Just like the wolf, she realized, and sighed. Neither one of them was hers, after all. They were both loners, both beautiful creatures who belonged to no one. And who’d come into her life—helped change it in some ways, she supposed. Though the biggest changes were up to her.
It seemed that after three weeks in the little cabin in the clearing, she was ready to make them. Not just drifting anymore, she thought. Not just wondering. Time to take definite steps.
The subtle tug at her mind had her eyes narrowing, her head angling as if to hear something soft whispered in the distance. It was almost as if she could hear her name, quietly called.
He’d said to come to him, she remembered. That she’d know when the time was right. Well, there was no time like the present, no better time than when she was in such a decisive mood. And after the visit, she’d drive into town and see that Realtor.
* * *
He knew she was coming. He’d been careful to keep his contact with her limited over the past several days. Perhaps he hadn’t been able to stay away completely. He did worry about her just a bit, thinking of her alone and more out of her element than she knew.
But it was easy enough to check up on her, to walk to her door and have her open it for him. He could hardly deny he enjoyed the way she welcomed him, bending down to stroke his head and back or nuzzle her face against his throat.
She had no fear of the wolf, he mused. He made her wary only when he was a man.
But she was coming to the man, and would have to deal with him. He thought his plan a good one, for both of them.
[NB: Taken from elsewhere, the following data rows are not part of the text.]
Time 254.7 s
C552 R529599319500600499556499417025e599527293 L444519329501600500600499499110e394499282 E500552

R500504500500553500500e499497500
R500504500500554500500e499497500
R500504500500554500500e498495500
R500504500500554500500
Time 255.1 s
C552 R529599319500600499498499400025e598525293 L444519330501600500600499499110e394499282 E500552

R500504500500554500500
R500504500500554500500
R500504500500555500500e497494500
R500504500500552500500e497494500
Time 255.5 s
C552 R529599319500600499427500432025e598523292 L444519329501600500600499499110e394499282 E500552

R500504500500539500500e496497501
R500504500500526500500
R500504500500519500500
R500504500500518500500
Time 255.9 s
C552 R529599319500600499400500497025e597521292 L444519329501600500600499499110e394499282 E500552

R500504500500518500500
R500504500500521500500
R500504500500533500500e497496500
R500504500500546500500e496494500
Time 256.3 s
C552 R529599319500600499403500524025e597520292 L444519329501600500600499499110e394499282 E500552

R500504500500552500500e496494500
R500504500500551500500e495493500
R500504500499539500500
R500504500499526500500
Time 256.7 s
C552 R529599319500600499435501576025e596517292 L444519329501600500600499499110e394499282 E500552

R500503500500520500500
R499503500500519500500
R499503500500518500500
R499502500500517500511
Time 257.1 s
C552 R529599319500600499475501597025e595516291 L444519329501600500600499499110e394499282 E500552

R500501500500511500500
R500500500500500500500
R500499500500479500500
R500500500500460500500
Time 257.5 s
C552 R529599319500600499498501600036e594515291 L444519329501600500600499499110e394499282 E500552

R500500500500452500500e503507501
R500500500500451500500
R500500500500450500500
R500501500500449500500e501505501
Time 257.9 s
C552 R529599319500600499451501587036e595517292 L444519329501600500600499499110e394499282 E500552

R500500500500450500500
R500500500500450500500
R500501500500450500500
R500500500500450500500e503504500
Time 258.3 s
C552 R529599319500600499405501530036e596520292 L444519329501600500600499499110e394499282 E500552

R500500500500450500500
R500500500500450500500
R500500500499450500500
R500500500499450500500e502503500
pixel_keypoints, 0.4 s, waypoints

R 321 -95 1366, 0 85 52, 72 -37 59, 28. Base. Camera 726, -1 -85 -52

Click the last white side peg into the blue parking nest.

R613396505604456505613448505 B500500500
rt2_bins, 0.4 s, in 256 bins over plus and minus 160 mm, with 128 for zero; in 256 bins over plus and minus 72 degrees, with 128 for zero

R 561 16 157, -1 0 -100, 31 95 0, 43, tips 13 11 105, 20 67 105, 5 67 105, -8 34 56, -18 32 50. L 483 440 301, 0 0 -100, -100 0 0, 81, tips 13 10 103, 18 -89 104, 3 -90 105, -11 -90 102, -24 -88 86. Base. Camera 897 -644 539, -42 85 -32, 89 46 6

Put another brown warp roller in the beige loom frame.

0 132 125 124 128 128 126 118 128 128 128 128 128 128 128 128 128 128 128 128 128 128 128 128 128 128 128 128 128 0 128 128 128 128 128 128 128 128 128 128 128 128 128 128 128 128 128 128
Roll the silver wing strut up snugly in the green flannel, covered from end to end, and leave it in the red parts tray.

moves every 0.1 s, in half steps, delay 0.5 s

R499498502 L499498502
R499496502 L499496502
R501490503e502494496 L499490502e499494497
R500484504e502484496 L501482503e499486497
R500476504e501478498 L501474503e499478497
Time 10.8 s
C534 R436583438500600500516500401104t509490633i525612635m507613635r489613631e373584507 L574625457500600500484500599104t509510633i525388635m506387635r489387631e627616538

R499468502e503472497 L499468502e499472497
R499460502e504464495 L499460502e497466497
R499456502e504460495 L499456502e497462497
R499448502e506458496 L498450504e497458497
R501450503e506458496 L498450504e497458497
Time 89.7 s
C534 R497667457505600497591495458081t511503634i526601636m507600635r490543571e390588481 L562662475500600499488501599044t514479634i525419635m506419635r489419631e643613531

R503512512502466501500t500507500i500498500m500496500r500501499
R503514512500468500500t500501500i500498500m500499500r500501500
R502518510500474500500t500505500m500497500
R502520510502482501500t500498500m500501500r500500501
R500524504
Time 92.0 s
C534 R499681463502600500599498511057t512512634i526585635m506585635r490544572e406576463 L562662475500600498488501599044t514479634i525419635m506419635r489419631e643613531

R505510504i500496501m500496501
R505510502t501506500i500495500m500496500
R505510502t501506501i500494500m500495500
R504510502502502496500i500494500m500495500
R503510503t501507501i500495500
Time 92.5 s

One that would give her the opportunity to explore her own talents—and would give each of them time to learn more about the other.
He wouldn’t touch her again until they did. He’d promised himself that. It was too difficult to sample and not take fully. And on those nights he allowed himself to take her with his mind, he left her glowing and satisfied. And left himself oddly unfulfilled.
Still, it was preparing her for him, for the night when he would make those half dreams full reality. For the night when it was his hands and not his mind on her.
The thought of it had his stomach knotting, his muscles bunching tight. Infuriated with the reaction, he ordered his mind to clear, his body to relax.